Stelk fights through third ACL tear

By Jake Knabel, Sports Information Director

A healthy 2014 soccer season would be the first in more than three seasons for junior-to-be Jaimi Stelk. The injury bug has been especially unforgiving of Stelk, biting her with three ACL tears spread over the last three years. The run of misfortune dates back to her senior year at Grand Island Northwest High School.

The tear of her left ACL in 2013 (second time tearing the left ACL) sidelined her for all but two of the Bulldogs’ 20 games. It may have seemed like an opportune time for Stelk to simply give the game up. It would have been an easy and understandable thing to do with another period of rehab staring her in the face.

“Most people I talk to say, ‘you should stop,’” Stelk said. “I have a couple people like (teammate) Marcie (Sindt) – she tore her ACL this year – and she was like, ‘OK, I know where you’re coming from. I’m here with you.’ She’s helping me through it. And my mom, she’s like ‘whatever you want to do, I’m there for you.’”

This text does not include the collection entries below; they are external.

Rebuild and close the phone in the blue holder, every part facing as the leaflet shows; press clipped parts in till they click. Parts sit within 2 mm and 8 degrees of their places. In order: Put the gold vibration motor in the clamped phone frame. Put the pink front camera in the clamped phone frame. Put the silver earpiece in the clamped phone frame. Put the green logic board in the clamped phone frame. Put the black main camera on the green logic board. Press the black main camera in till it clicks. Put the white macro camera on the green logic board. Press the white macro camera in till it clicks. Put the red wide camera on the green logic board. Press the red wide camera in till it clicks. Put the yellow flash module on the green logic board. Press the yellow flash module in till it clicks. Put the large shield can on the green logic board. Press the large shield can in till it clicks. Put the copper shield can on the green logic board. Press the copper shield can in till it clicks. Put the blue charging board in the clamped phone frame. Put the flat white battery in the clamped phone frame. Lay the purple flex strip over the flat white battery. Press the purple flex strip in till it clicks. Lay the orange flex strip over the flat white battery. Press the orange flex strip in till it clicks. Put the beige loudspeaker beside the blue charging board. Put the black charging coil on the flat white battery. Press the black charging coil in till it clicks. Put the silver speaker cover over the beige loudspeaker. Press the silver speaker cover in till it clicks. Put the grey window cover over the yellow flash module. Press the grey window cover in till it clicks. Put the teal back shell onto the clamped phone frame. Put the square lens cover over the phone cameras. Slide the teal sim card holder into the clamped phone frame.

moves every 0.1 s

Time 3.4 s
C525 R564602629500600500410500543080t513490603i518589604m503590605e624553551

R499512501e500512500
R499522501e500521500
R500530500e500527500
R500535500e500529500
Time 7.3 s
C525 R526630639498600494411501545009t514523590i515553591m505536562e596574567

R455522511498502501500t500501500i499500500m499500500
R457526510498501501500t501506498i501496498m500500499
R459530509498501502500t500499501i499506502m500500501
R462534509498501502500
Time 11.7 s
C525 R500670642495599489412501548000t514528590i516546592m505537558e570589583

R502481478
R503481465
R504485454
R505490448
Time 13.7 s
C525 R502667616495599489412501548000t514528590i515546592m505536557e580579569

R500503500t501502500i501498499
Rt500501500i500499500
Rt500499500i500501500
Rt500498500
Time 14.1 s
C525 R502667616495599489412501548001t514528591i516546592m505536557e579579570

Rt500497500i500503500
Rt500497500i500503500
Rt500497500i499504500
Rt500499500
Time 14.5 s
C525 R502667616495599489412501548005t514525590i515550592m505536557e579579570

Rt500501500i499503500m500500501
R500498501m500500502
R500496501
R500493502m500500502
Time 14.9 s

Stelk’s determination is a must as she continues on the comeback trail. The rehab process isn’t complete and there’s no guarantee she will be ready on Aug. 29 when the team opens up the 2014 season. On the plus side, Stelk knows exactly what she’s dealing with.

“It’s a slow, long process,” Stelk said. “You have to wait a few weeks to have surgery. Once that happens you work on range of motion every single day, and it’s painful range of motion. And then you have the crutches. Then you start walking and eventually running and building strength. It’s just really slow.”

The Grand Island native is spending the summer working out and training in Seward along with several teammates. She’s back to performing soccer-specific activities but there are still challenges that lie ahead, particularly on the mental side.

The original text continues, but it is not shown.